Hi kedro community, First of all thanks for the gr...
# advanced-need-help
u
Hi kedro community, First of all thanks for the great tool! I am playing around with the deployment options, in particular the Prefect deployment. I noticed that when using the
register_flow.py
script, the datasets in the catalog object are named as in the file. However, in the Nodes the input and output datasets are namespaced. Therefore, when running that flow it will create only memory datasets because it will assume all the datasets don't exist in the catalog. Now if I change the
register_flow.py
so that it does not create MemoryDatasets for everything, the
run_node
function does not work as the input and catalog name don't match up and the save/load functions don't work anymore (it tries loading a namespaced dataset that it can't find in the catalog). Is there a way to obtain either a namespaced catalog or a pipeline object where the inputs/outputs of the nodes are not namespaced so that the
run_node
function works properly? 🙂
d
Hell could you post the error? In truth our Prefect docs are a little out of date and predate a lot of namespacing work so we would really appreciate some help getting them up to date
u
Sure happy to help. Actually after looking into it a bit more I think the root cause is the kedro version and the spaceflight starter. (in kedro version
0.17.6
it all works) The catalog for spaceflight starter for version 0.17.7 does not include the additional
data_science
and
data_processing
namespaces. e.g.:
preprocessed_companies
instead of
data_processing.preprocessed_companies
Therefore, only MemoryDatasets are ever used when running either the prefect workflow or the normal kedro run. Is that how it is supposed to be? This layering could get a bit intricate
d
So there is a couple of points here (which as a maintainer group, we're still thinking through)
the advantage of memory datasets is that they dont require IO and you can keep things running efficiently that way
the easiest way to solve this is to simply provide catalog entries for everything and then persist them
@User do you have any thoughts here?
a
Let me take a look at the Prefect docs - this should be easy to provide a quick fix for
f
Again it is now working with prefect
It's the fact that the spaceflight starter did not have entires in the catalog for certain datasets. My renaming fix in code for the namespace led to a missmatch between catalog/pipelines which caused an error. By providing properly namespaced entries in the catalog it all works now (including the prefect tutorial)
@User
d
So yeah persisting everything (i.e. providing catalog entries for everything) will fix this sort of thing
but in the future we want to make it work both ways
f
I initially did not see the data_science and data_processing name spaces so fixed it myself in code in the prefect tutorial which clearly did not work. Sorry for the confusion.
d
ah nice!
Is there anything we can do to improve the Prefect docs?

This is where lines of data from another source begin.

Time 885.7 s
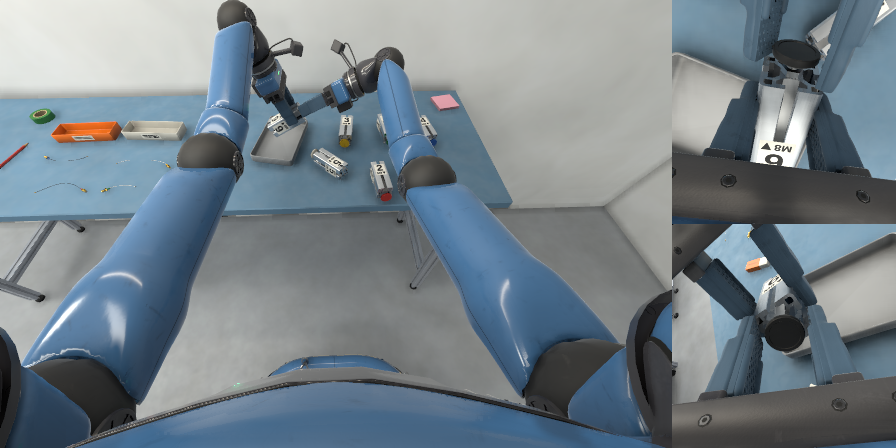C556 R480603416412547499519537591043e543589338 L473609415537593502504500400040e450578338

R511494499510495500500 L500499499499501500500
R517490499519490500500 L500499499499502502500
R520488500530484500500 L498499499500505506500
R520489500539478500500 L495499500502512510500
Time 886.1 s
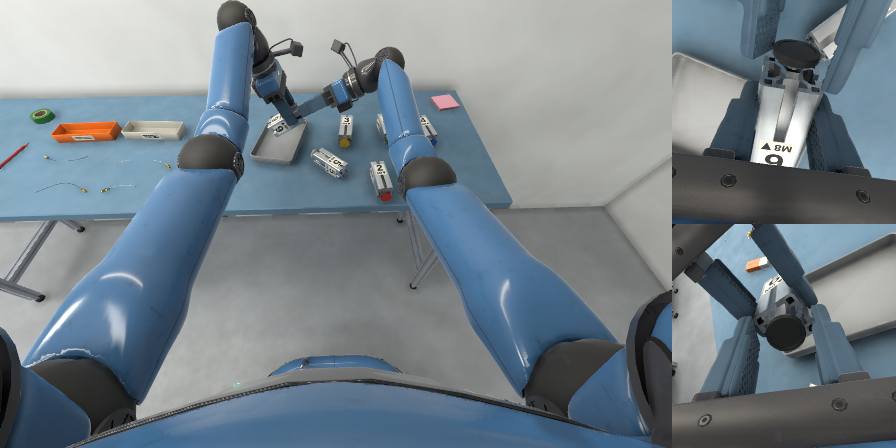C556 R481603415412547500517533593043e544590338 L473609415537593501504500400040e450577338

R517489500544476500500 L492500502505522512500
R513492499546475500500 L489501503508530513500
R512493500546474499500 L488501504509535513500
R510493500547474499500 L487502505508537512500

they need a bit of love and you're the second person to talk about them in the last few weeks
f
I'm playing around with them atm together with mlflow and kedro-mlflow. Let me get back to you once I have a good feeling
a
Hi Florian, noticed your question with prefect. As a heads-up wanted to mention that one of the users highlighted that the approach doesn't work well when using versioned dataset. If needed, you can find an alternate solution in the archived prefect-versioned-datasets thread in the #846330075535769601 channel.